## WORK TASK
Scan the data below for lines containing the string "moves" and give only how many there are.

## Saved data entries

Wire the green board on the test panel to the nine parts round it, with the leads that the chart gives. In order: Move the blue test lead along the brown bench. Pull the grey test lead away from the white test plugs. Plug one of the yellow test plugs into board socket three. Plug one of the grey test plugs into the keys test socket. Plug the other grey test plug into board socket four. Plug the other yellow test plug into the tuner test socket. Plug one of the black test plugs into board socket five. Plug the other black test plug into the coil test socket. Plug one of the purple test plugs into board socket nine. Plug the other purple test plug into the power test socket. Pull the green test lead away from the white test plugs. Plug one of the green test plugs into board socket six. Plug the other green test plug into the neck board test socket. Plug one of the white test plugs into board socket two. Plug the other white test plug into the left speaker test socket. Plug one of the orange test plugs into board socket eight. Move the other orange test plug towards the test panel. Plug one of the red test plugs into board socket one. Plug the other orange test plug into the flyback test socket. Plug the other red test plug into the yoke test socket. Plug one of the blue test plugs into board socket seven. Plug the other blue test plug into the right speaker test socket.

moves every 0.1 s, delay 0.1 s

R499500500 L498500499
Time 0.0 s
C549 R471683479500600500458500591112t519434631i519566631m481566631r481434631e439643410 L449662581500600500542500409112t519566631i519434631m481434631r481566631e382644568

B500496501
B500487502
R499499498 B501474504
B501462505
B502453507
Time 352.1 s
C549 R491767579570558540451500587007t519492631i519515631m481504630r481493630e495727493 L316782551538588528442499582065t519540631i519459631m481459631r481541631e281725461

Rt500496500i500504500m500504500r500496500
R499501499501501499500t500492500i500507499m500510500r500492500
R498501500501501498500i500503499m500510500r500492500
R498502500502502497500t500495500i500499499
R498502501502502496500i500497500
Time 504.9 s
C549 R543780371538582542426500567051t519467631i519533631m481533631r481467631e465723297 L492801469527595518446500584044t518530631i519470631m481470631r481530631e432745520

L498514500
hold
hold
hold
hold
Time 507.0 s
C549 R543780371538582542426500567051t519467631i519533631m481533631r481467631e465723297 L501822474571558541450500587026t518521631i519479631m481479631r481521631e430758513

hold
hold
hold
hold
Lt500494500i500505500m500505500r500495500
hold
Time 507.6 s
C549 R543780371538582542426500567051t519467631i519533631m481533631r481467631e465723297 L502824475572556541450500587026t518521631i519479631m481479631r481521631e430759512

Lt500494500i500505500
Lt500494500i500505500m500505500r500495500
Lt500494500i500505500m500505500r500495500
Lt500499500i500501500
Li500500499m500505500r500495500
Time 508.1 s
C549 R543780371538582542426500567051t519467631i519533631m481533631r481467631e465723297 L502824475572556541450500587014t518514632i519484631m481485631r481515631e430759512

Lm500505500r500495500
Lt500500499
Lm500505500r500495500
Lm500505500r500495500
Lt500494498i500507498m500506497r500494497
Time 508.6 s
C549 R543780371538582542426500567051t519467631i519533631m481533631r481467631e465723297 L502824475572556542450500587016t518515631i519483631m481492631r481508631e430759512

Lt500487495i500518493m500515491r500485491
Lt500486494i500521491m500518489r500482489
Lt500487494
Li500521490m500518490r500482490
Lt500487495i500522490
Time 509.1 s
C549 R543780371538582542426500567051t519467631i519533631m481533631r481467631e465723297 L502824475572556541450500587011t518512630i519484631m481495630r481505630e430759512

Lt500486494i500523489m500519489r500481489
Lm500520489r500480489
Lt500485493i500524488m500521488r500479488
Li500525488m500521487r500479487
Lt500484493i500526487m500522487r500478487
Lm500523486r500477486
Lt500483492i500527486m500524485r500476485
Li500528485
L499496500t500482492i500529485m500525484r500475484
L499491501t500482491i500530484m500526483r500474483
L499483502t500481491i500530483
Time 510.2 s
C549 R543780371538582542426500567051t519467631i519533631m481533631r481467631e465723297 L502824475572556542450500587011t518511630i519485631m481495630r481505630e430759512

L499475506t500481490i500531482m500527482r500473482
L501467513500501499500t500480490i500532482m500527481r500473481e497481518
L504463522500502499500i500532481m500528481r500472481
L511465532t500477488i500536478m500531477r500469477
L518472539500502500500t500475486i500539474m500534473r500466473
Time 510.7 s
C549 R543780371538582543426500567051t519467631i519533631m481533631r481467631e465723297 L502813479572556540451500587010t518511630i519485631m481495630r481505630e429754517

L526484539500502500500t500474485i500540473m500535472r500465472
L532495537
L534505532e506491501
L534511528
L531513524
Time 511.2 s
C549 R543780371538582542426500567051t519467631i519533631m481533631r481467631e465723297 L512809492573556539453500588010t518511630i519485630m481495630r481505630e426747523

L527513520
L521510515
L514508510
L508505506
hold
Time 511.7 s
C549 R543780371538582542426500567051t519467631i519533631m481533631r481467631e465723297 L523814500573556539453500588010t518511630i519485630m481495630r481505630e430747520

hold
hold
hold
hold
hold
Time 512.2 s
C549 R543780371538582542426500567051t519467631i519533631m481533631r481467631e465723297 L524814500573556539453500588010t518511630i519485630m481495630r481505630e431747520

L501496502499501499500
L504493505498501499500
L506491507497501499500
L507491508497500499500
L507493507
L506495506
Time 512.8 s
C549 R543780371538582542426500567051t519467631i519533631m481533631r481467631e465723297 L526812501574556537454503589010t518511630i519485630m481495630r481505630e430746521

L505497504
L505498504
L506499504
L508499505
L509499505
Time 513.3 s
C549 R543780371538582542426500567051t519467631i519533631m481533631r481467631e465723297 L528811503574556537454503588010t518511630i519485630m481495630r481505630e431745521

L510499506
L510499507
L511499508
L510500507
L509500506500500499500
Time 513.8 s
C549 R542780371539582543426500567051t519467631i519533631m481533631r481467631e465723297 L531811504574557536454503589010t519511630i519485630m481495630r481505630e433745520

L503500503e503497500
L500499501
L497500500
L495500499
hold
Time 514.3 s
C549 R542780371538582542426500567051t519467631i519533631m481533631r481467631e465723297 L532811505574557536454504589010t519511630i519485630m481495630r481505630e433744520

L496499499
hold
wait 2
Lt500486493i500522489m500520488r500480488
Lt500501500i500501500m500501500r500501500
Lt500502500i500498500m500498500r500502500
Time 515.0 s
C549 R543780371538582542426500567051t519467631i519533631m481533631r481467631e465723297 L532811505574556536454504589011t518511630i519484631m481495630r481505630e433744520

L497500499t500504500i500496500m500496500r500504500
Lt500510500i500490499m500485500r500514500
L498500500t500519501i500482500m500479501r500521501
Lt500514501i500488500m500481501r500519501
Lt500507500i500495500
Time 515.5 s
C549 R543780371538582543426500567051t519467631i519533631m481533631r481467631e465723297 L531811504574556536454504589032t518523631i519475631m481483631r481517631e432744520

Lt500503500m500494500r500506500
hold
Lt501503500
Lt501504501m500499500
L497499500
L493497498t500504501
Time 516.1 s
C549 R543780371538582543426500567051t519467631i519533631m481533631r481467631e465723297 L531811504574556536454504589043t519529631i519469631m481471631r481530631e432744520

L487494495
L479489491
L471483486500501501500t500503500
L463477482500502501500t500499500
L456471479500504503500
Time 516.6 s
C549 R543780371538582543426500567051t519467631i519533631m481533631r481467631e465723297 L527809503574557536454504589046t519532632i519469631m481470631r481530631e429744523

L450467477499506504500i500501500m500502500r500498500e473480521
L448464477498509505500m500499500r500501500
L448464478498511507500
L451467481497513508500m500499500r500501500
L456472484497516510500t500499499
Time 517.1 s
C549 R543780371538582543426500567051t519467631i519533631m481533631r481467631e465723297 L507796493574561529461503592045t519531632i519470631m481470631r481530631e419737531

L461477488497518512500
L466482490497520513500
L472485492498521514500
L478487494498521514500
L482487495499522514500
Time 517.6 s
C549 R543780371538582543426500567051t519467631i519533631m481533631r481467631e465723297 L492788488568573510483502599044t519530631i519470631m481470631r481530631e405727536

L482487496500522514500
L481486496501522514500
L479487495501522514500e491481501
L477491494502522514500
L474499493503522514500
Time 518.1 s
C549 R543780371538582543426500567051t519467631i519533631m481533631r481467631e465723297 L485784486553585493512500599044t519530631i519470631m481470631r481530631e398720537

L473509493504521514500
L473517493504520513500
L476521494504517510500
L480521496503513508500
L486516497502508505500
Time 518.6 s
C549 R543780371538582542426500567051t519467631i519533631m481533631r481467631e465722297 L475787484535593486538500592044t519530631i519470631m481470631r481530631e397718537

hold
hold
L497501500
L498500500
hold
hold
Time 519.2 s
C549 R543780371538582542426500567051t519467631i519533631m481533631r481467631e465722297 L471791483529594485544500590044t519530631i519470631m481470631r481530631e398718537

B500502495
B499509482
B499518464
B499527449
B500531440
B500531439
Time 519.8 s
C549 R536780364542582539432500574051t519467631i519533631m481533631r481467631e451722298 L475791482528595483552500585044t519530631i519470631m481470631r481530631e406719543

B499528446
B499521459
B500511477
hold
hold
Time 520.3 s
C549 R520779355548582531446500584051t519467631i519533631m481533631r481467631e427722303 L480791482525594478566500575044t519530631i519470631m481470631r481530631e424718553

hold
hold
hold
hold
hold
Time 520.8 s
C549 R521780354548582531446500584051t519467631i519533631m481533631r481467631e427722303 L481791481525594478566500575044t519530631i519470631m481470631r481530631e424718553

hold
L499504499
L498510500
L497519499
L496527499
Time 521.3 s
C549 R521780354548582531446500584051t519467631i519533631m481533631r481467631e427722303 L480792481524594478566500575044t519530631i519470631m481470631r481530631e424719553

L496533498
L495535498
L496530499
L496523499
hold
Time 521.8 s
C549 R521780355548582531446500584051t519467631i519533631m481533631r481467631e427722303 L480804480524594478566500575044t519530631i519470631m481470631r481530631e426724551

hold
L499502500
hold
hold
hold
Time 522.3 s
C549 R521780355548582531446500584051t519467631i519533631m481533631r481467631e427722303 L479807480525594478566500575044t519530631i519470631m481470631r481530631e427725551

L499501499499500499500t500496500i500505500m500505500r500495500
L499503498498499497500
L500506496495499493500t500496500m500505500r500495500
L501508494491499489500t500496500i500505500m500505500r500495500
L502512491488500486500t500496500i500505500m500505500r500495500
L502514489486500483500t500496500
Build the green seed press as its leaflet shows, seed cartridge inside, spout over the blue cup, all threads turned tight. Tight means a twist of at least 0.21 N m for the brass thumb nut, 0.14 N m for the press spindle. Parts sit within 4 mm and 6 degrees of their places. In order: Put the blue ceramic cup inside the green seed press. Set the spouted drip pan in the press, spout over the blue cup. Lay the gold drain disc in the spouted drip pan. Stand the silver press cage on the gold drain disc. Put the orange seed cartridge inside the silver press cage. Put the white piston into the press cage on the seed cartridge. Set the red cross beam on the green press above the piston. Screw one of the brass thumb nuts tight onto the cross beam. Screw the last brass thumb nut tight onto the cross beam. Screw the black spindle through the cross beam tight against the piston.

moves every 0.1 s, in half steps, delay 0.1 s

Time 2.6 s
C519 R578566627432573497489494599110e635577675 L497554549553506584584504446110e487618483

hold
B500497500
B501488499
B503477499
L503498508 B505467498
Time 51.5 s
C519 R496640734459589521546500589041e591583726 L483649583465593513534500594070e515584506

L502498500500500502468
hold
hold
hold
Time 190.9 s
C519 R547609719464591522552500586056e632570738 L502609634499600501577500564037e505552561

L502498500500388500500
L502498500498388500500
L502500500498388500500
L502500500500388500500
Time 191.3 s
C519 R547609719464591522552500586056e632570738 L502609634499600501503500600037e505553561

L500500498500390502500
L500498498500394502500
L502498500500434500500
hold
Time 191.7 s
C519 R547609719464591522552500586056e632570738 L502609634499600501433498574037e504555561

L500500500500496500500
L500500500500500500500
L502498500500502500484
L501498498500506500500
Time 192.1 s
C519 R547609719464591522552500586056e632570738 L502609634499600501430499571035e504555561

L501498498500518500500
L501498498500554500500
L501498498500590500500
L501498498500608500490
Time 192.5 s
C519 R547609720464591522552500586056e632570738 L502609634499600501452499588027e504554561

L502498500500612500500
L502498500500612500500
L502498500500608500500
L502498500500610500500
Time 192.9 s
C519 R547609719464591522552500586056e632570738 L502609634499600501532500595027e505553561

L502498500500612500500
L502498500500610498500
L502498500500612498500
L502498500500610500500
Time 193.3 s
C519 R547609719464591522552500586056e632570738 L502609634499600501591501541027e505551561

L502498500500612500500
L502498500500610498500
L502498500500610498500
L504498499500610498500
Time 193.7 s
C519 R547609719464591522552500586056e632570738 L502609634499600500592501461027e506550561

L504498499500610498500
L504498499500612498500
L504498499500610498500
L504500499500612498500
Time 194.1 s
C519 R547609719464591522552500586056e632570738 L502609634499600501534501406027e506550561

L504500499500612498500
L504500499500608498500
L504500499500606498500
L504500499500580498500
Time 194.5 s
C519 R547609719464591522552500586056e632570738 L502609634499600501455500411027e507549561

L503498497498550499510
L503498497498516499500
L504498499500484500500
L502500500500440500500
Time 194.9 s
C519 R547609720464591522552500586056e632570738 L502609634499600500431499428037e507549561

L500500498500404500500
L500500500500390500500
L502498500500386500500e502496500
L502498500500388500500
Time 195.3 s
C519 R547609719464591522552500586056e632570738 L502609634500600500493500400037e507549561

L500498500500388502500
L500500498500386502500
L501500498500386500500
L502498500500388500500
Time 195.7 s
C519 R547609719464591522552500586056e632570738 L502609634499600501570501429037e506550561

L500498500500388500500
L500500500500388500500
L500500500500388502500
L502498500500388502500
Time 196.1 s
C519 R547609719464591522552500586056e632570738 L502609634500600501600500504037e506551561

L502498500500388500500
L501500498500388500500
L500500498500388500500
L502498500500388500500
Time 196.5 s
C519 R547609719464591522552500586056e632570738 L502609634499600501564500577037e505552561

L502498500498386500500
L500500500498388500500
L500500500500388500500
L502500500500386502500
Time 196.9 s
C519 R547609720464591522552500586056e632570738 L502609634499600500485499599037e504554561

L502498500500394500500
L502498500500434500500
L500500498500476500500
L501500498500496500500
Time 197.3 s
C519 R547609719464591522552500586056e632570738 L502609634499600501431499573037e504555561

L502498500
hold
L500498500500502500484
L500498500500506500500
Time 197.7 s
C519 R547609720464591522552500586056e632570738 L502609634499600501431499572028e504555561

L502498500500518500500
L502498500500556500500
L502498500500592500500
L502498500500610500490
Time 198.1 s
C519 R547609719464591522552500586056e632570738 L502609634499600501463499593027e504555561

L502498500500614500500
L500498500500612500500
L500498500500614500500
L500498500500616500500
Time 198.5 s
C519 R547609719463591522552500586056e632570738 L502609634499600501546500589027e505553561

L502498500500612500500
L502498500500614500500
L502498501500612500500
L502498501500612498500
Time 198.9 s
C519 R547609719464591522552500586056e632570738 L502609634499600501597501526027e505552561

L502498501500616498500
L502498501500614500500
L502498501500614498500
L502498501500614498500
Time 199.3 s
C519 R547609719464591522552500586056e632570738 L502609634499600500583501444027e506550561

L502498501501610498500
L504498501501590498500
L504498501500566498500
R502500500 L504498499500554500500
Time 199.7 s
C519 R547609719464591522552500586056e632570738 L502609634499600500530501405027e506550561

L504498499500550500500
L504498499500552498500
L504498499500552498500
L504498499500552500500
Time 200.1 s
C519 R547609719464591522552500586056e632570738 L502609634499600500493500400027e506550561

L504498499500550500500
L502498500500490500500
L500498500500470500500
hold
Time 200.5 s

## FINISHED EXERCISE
2